RW: Processing a roll of film is a good example of how the medium generates unexpected results, while exposing any disconnect between experience and recollection. In 2013, I made a series of black and white Mural prints that are enlargements of consecutive frames in a roll of film. I printed the natural sequence of the frames, as a map of the choices I made at the time. These works reinforce the perception of my practice as an accumulation of ideas and experiences, and the photographs I create operate as an anchor point or pathway between the past and the future.
KR: Finally, can you tell us about the origins of σκιά σκιά σκιά, ombra ombra ombra, and shadow shadow shadow?
RW: Repeating the word shadow in Greek, Italian and English is a reference to my cultural heritage, and my previous exhibition Echo, where historic and contemporary forms of photography were connected by the depiction of absence.

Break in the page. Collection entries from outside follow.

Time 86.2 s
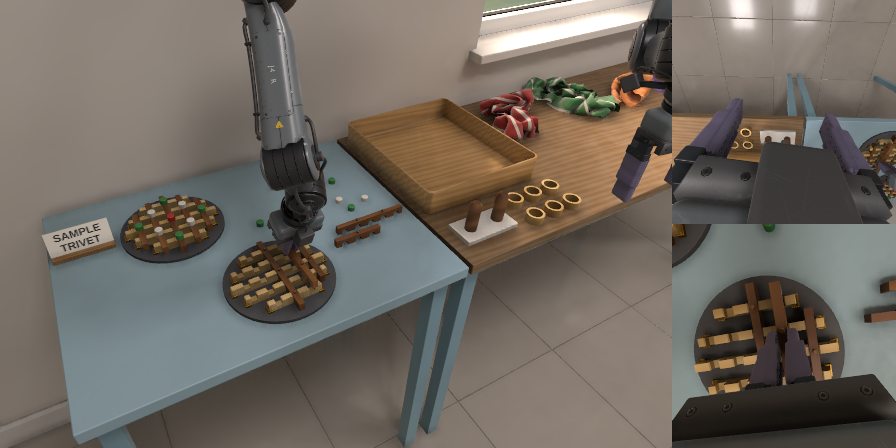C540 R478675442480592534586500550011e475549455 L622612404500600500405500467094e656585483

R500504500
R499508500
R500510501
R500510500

I was thinking about a shadow’s relationship to early photography and the silhouettes that form on the unfixed paper inside the book, as echoes of images. For me, the title draws a parallel between language and photography and how for both, repetition can shift meaning.
*This conversation took place via email during September and October 2021.
unfixed: σκιά σκιά σκιά ombra ombra ombra shadow shadow shadow (2021) is a self-published artist book, released to coincide with her eponymous solo exhibition at Sutton Gallery, Melbourne. Adapted in this instance as a record of the works in the exhibition, it is simultaneously a catalogue and an active artwork.